Serial Passionista

Somewhere along the way, I convinced myself that to succeed you have to pick ONE thing and stick with that. My father chose at a young age to take over my grandfather's pump Company, and he worked tirelessly (and happily, I might add) at this business until the day he died. I never heard him say he desired to do anything beyond providing water for people. Perhaps it was just through osmosis that I took on this example as the only way to be. 

My Grandfather William Ingram in the Company Truck.

While I have been known to have my father’s personality, sticking with one profession, one passion, one expertise, feels stifling to me.

When I was a child and all throughout my teenage years, I wanted to be an actress. After watching Last Of The Mohicans when I was thirteen, I was desperate to be Madeline Stowe. However after pursuing film for a few years, and having several rather “not great” experiences with men in the industry, I tucked this dream away.

Meanwhile, I fell in love with my first boyfriend, Ben, when we were just 17 and deep down I knew that if I wasn't able to have a family and a home--after watching my childhood home fall apart--then it wouldn't matter what else I did. I was married by 2001 and pregnant by 2004. 

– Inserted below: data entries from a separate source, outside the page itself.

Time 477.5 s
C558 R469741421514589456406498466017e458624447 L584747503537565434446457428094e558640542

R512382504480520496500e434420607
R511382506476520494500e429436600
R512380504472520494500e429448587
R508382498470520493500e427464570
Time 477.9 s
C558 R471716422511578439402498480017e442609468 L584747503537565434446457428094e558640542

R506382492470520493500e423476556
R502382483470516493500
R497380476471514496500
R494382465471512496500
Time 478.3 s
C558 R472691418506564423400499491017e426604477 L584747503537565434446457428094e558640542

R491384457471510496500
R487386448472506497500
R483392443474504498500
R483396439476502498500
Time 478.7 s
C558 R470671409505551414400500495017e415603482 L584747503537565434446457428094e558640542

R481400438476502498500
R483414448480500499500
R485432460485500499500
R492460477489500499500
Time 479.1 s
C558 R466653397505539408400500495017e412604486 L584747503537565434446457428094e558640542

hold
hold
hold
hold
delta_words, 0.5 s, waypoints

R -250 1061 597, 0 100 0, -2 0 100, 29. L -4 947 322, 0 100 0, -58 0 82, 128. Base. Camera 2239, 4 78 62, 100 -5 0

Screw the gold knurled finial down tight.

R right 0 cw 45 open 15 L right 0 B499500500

Evie and I in Florida while I was very pregnant with Georgia.

I started writing my first novel in 1999 when I was 18 years old. Yet, I was never sure that I wanted to let anyone read them. I finished this novel while living in Colorado, four months after having our first baby (Evie). I was pretty sure that I sucked and it would comfortably stay on a bookshelf.

Until Ben handed my book to one of his colleagues without my knowledge. She wrote me a sweet note encouraging me by saying, “I love your book and couldn’t put it down. Please keep writing.” It meant so much to me that I’m sure I still have it somewhere.

In 2012, after writing several manuscripts, I started a blog about my health journey from an insecure and unhealthy teenager. It sparked something in me. Ultimately this led into building a Personal Training business, that turned into a gym, and now this gym resides in Kona (called The FitXChange), where all of us Trainers work together to create a safe and functional space. 

All along, Ben and I have remodeled homes here and there. My obsession with design and Real Estate was obvious as Ben would ask me what I was looking at on my computer and many times my answer would be "Homes". "Why", he would ask. And yet I didn't have any good reason, just that I love everything about them, old and new, cheap and expensive. So, I got my real estate license. 

I found myself swallowed by this illusion that I had to pick one thing only. If I had to put them in order, I could. Writing books would always be at the top of my list. 

So going back to my father and the example he set, I wasn’t following it and found myself having guilt over it. Yet, what do I give up? Because obviously, you have to give up something and only focus on one thing, right? I mean you're even told in the Publishing world that you have to abide by one genre or you'll never get picked up. And I have to tell you that the idea of staying within one genre, sucks the life from me--at the risk of being dramatic. My first novel ever was a Civil War Romance, and my latest is a mixture of fantasy and psychological thriller. 

I know there are more people out there like me. People who are Serial Passionistas as I like to call them. Others would call them Serial Entrepreneurs, but I don’t go into things because of money. Money is just a luxury that can come with passion.

When it really comes down to it, it's not about limiting your passions, but becoming an expert at the art of multi-tasking and follow through. It’s important to ask the question, do you use the thing you are most passionate about to be your sole earning potential?

I, for one, have never wanted to risk losing my love for writing because the pressure to make money on it was too high.

My intention, no matter what it is, is my love for people. From my books, to my clients, to my fellow trainers, to providing people with their forever home, it's all the same. 

The one thing that remains steadfast is my love for writing. It provides me peace while life is hectic. It took me twenty years to get noticed by a publisher, but the truth is this . . . I would still be writing no matter whether it provides me monetary compensation. Its gifts are far too many to care.

Anyone else out there, a serial passionista? I’d love to hear your story.